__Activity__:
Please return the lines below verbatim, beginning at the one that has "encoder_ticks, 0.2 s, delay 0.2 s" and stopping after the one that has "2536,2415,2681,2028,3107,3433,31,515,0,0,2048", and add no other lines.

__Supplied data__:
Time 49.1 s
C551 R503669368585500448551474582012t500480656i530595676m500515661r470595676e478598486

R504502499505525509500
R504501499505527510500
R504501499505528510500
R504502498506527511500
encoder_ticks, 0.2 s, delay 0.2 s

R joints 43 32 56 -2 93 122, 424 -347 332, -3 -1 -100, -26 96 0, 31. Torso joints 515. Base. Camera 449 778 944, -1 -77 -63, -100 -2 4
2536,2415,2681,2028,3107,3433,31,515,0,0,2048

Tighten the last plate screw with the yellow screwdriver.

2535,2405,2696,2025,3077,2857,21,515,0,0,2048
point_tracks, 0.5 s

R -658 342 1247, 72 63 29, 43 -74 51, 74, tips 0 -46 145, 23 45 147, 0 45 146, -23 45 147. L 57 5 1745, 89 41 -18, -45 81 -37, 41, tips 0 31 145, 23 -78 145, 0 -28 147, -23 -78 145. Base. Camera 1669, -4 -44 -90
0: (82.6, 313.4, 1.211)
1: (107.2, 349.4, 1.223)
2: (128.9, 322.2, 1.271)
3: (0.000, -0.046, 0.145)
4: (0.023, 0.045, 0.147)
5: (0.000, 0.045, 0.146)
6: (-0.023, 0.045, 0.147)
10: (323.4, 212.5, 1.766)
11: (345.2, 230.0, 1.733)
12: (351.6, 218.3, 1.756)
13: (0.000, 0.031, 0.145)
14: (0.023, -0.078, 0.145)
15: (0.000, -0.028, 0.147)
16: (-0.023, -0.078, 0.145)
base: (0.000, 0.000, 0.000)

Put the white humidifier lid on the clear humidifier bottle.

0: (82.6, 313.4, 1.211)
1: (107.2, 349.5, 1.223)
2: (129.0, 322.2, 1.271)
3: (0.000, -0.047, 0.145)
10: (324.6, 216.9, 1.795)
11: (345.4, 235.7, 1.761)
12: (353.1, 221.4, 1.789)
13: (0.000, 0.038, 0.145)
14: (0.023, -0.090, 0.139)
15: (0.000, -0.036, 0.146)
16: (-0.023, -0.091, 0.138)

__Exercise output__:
encoder_ticks, 0.2 s, delay 0.2 s

R joints 43 32 56 -2 93 122, 424 -347 332, -3 -1 -100, -26 96 0, 31. Torso joints 515. Base. Camera 449 778 944, -1 -77 -63, -100 -2 4
2536,2415,2681,2028,3107,3433,31,515,0,0,2048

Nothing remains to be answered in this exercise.